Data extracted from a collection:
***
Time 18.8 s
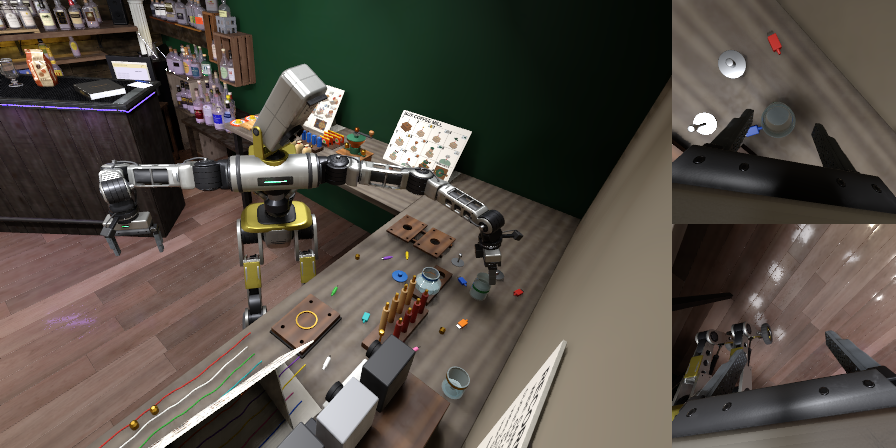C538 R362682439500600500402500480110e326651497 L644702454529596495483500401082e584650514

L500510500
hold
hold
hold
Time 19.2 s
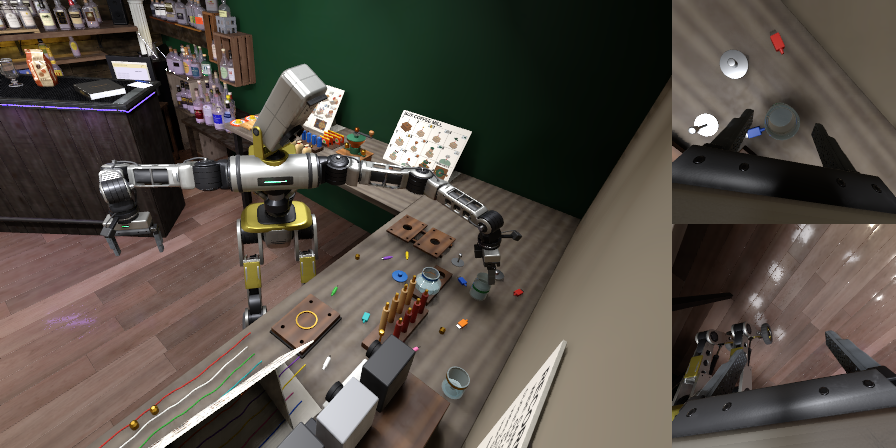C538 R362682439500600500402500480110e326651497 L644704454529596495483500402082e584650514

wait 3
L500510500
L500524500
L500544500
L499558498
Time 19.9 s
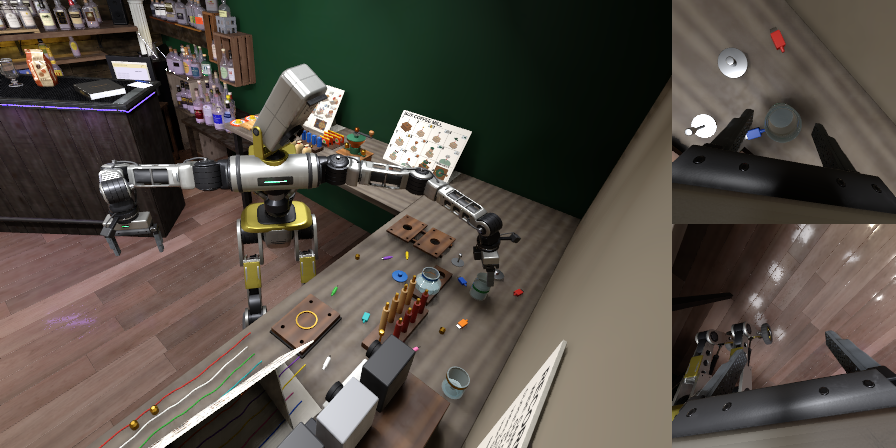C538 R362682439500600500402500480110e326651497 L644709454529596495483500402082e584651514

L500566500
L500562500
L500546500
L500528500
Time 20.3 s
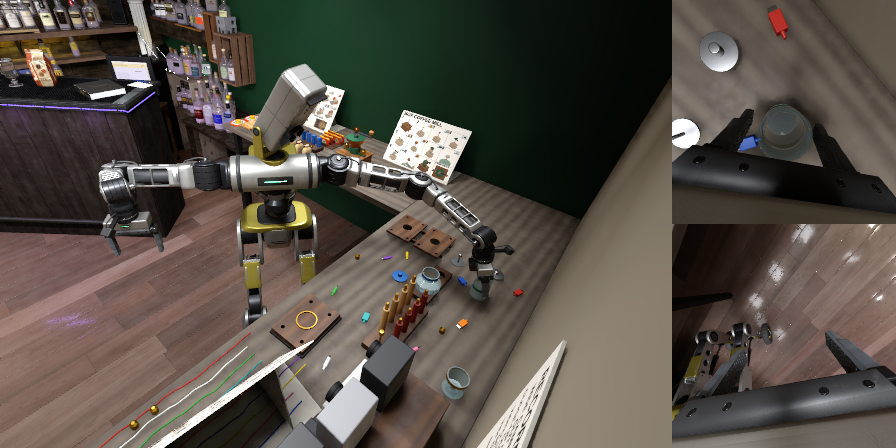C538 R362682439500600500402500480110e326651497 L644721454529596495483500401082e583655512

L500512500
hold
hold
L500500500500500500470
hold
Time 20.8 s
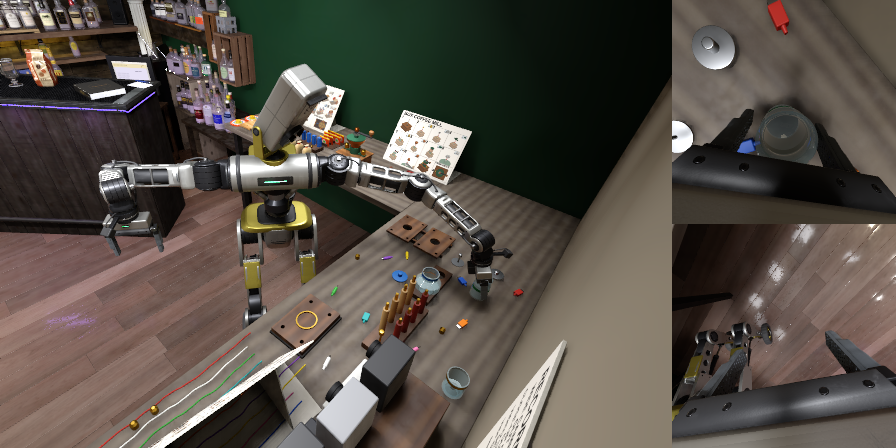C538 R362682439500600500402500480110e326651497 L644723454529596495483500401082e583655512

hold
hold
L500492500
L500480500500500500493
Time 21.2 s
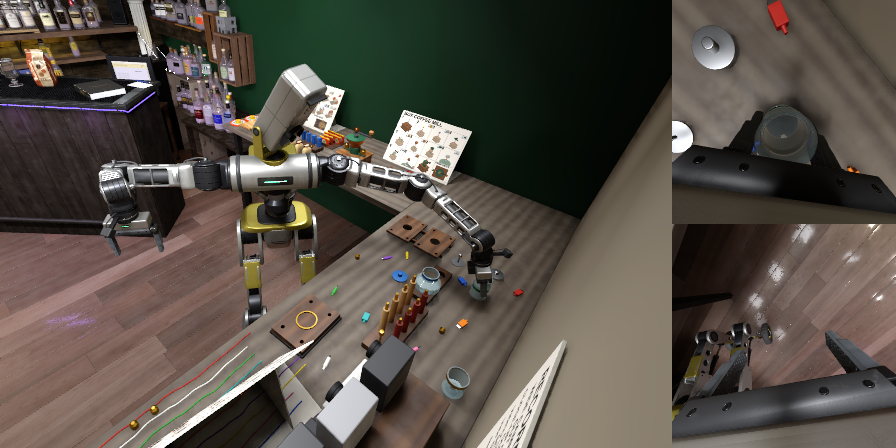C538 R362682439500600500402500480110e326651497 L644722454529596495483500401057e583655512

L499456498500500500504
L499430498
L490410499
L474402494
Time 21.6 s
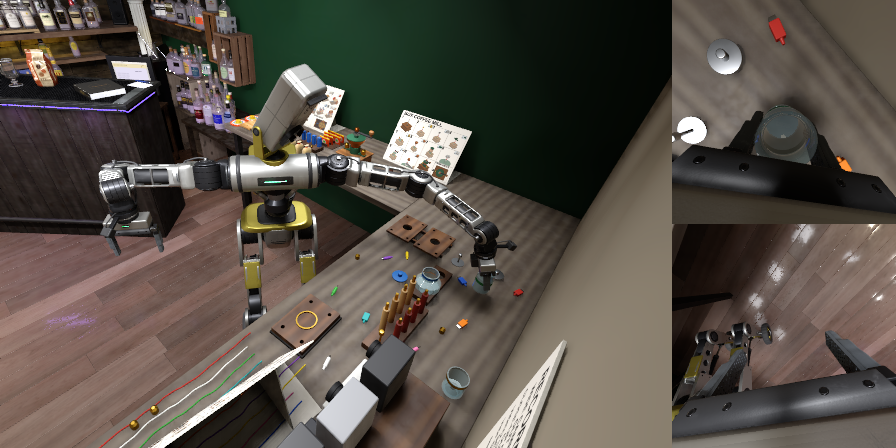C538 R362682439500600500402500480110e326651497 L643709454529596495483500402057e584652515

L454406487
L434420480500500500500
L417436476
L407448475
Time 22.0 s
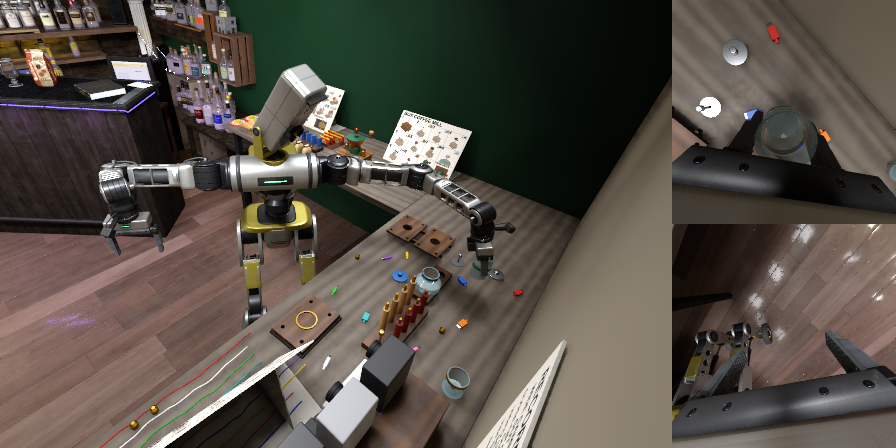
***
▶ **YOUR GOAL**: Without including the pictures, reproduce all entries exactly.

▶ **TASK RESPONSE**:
Time 18.8 s
C538 R362682439500600500402500480110e326651497 L644702454529596495483500401082e584650514

L500510500
hold
hold
hold
Time 19.2 s
C538 R362682439500600500402500480110e326651497 L644704454529596495483500402082e584650514

wait 3
L500510500
L500524500
L500544500
L499558498
Time 19.9 s
C538 R362682439500600500402500480110e326651497 L644709454529596495483500402082e584651514

L500566500
L500562500
L500546500
L500528500
Time 20.3 s
C538 R362682439500600500402500480110e326651497 L644721454529596495483500401082e583655512

L500512500
hold
hold
L500500500500500500470
hold
Time 20.8 s
C538 R362682439500600500402500480110e326651497 L644723454529596495483500401082e583655512

hold
hold
L500492500
L500480500500500500493
Time 21.2 s
C538 R362682439500600500402500480110e326651497 L644722454529596495483500401057e583655512

L499456498500500500504
L499430498
L490410499
L474402494
Time 21.6 s
C538 R362682439500600500402500480110e326651497 L643709454529596495483500402057e584652515

L454406487
L434420480500500500500
L417436476
L407448475
Time 22.0 s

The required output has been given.